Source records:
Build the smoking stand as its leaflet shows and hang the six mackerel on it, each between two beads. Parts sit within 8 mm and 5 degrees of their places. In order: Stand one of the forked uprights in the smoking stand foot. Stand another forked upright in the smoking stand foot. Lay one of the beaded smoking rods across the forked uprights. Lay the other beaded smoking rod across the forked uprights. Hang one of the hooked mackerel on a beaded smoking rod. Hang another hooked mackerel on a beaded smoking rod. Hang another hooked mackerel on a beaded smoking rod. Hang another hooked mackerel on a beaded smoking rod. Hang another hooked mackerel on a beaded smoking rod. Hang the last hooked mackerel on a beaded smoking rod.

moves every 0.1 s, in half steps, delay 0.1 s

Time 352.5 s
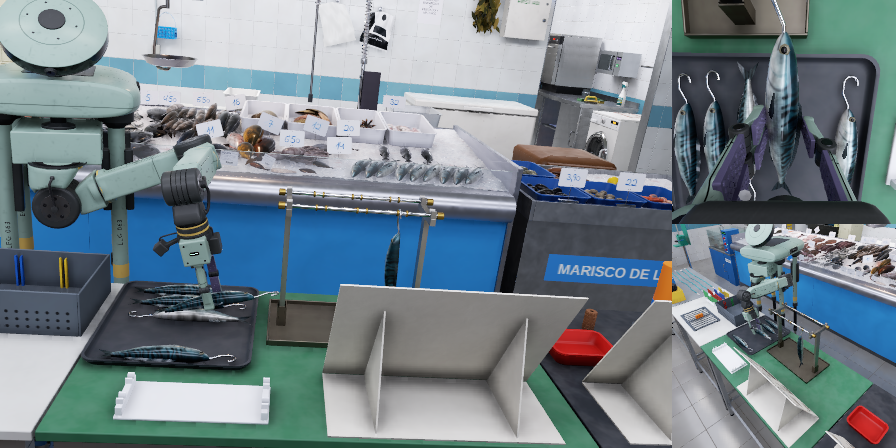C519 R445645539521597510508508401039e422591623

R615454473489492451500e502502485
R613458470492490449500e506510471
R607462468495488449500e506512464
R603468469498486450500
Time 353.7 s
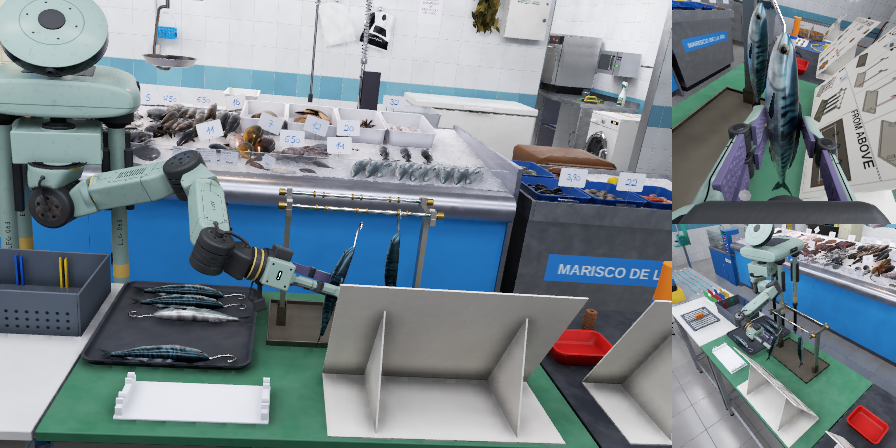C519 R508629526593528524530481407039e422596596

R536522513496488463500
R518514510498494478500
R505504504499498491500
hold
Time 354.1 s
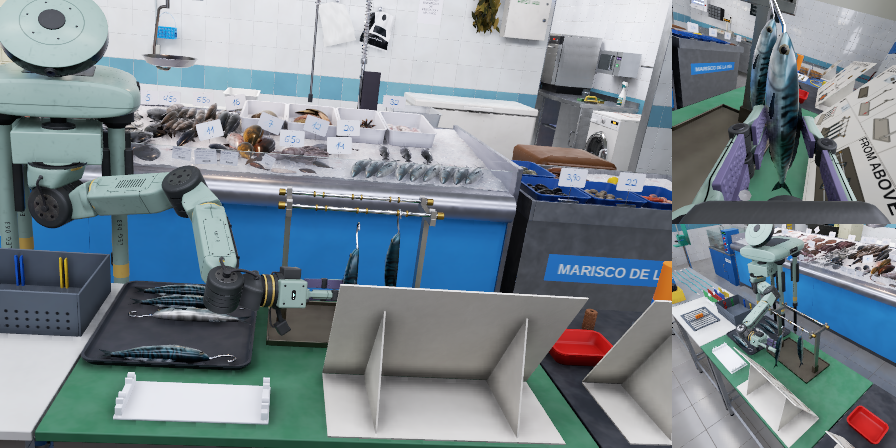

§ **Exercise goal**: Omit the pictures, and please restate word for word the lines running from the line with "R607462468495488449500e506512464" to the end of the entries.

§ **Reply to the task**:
R607462468495488449500e506512464
R603468469498486450500
Time 353.7 s
C519 R508629526593528524530481407039e422596596

R536522513496488463500
R518514510498494478500
R505504504499498491500
hold
Time 354.1 s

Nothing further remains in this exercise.